Williams Shareholders Vote to Push Forward for ETE Merger



By an overwhelming vote, shareholders of Tulsa-based Williams Companies voted Monday to continue a merger with Energy Transfer Equity of Dallas, even after ETE won a Delaware judge’s ruling last week allowing it to bail out of the $38 billion deal announced last fall.

Nearly 79 percent of the 750 million outstanding shares eligible for the vote were represented in Monday’s vote and 80% of the shares supported the deal with ETE. The voting took only about 10 minutes at the headquarters of Williams Cos. in downtown Tulsa.

As part of the movement, the holders of an estimated 62 percent of the company’s shares were in support of the deal that would pay them $43.50 in cash per share, according to the announcement by company Chairman Frank MacInnis.

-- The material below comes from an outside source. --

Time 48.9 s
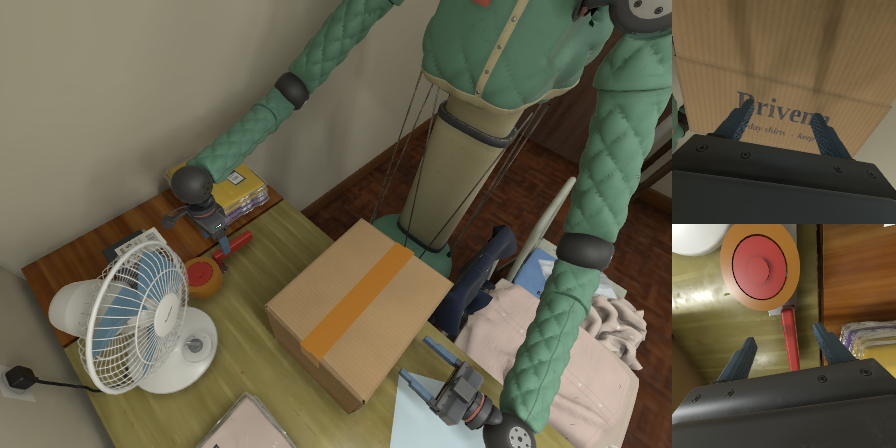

The cash deal for the shareholders is also why Energy Transfer and founder Kelcy Warren has fought to back out of the deal, according to a report in the Tulsa World. The paper quoted one financial analyst as stating ETE was financially strapped and obviously concerned about the $43.50 all cash offer.

However, a Delaware judge’s ruling last Friday might have saved the day for ETE, allowing it to back out of the deal and keeping Williams Cos. in Tulsa. When the merger was initially announced, ETE indicated most of the Williams Cos. workers would remain in Tulsa. Months later, it admitted it had plans to move most workers to the Dallas headquarters, an announcement that caused great concern among Tulsa city leaders including Mayor Dewey Bartlett and officials at the Tulsa Chamber of Commerce.

But as the one analyst told the Tulsa World on Monday, “It’s a moot point.”